Processing Model: The Fan-out Worker is a consumer that:
Fetches all follower_ids for the author_id from the Social Service.
Updates each follower's feed:{user_id} list in Redis.
Scalability: For "Celebrities", the worker skips the push and the Feed Service "Pulls" their photos at read-time (Hybrid approach).
Wrap Up

Advanced Topics

Trade-offs: We choose Eventual Consistency for the feed. A user might not see their friend's post for 1-2 seconds, but this allows the system to remain highly responsive and handle write spikes.

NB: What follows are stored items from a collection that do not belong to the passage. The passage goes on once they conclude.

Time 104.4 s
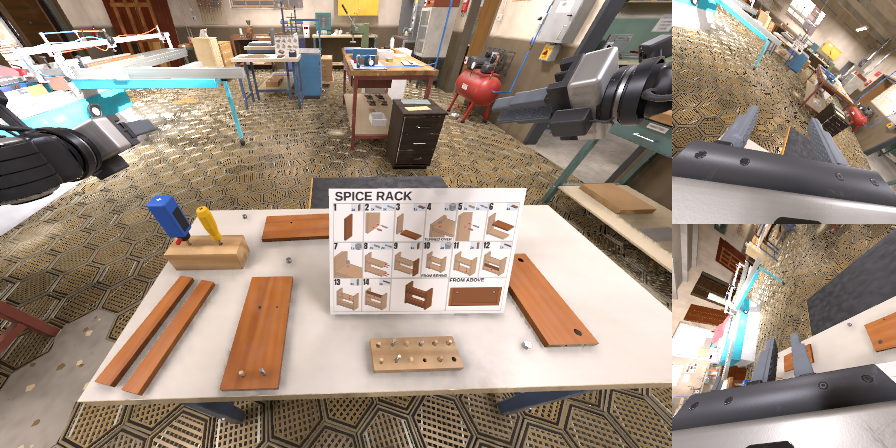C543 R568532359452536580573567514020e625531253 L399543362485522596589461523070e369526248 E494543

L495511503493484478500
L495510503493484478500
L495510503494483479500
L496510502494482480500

Bottleneck Analysis: The "Celebrity" problem is the main risk. If a user with 10M followers posts, the Fan-out worker could overwhelm Redis. Mitigation: Use a threshold (e.g., >50k followers = Pull Model).
Security & Privacy: All photo URLs in S3 are private. The Media Service generates Presigned URLs with a short expiry (e.g., 1 hour) when the feed is requested, ensuring photos cannot be scraped easily.
Distinguishing Insights: For a truly "simple" MVP, one could argue for a "Pull" model (SQL JOIN at read time) to avoid Redis entirely. However, even at 1M DAU, the JOIN performance on a large Follows table degrades quickly, making the Redis "Push" model a more staff-level scalable recommendation.